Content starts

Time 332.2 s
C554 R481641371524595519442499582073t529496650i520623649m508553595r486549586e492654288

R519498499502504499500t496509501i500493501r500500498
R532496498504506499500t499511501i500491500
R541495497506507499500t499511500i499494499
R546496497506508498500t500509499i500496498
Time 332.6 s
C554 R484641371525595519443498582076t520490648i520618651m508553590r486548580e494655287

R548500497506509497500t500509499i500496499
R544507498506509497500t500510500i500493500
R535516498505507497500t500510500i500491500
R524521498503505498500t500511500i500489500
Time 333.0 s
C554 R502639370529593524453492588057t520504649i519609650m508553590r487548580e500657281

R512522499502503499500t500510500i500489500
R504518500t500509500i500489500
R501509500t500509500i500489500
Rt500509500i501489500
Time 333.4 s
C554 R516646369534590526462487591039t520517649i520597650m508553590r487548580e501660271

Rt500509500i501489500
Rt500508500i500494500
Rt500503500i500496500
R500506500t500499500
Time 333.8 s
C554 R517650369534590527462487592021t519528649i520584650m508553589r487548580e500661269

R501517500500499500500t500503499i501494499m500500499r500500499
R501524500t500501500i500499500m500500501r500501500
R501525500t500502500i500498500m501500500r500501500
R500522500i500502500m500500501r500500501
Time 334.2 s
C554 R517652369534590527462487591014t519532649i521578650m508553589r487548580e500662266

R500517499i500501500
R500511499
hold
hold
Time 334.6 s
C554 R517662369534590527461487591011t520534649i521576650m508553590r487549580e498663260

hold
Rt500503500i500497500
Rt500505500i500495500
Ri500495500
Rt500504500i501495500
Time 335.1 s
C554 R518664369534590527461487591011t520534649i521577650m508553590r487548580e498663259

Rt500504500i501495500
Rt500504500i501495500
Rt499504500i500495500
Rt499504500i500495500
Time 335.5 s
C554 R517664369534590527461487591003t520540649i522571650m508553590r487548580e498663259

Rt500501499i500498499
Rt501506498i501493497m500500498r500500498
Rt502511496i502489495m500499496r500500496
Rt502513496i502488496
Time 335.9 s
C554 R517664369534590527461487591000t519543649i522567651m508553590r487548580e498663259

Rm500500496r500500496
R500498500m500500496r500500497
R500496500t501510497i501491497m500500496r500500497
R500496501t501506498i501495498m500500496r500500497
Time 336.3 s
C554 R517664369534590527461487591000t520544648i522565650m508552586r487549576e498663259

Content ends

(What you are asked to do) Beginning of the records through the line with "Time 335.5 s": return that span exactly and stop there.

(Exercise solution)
Time 332.2 s
C554 R481641371524595519442499582073t529496650i520623649m508553595r486549586e492654288

R519498499502504499500t496509501i500493501r500500498
R532496498504506499500t499511501i500491500
R541495497506507499500t499511500i499494499
R546496497506508498500t500509499i500496498
Time 332.6 s
C554 R484641371525595519443498582076t520490648i520618651m508553590r486548580e494655287

R548500497506509497500t500509499i500496499
R544507498506509497500t500510500i500493500
R535516498505507497500t500510500i500491500
R524521498503505498500t500511500i500489500
Time 333.0 s
C554 R502639370529593524453492588057t520504649i519609650m508553590r487548580e500657281

R512522499502503499500t500510500i500489500
R504518500t500509500i500489500
R501509500t500509500i500489500
Rt500509500i501489500
Time 333.4 s
C554 R516646369534590526462487591039t520517649i520597650m508553590r487548580e501660271

Rt500509500i501489500
Rt500508500i500494500
Rt500503500i500496500
R500506500t500499500
Time 333.8 s
C554 R517650369534590527462487592021t519528649i520584650m508553589r487548580e500661269

R501517500500499500500t500503499i501494499m500500499r500500499
R501524500t500501500i500499500m500500501r500501500
R501525500t500502500i500498500m501500500r500501500
R500522500i500502500m500500501r500500501
Time 334.2 s
C554 R517652369534590527462487591014t519532649i521578650m508553589r487548580e500662266

R500517499i500501500
R500511499
hold
hold
Time 334.6 s
C554 R517662369534590527461487591011t520534649i521576650m508553590r487549580e498663260

hold
Rt500503500i500497500
Rt500505500i500495500
Ri500495500
Rt500504500i501495500
Time 335.1 s
C554 R518664369534590527461487591011t520534649i521577650m508553590r487548580e498663259

Rt500504500i501495500
Rt500504500i501495500
Rt499504500i500495500
Rt499504500i500495500
Time 335.5 s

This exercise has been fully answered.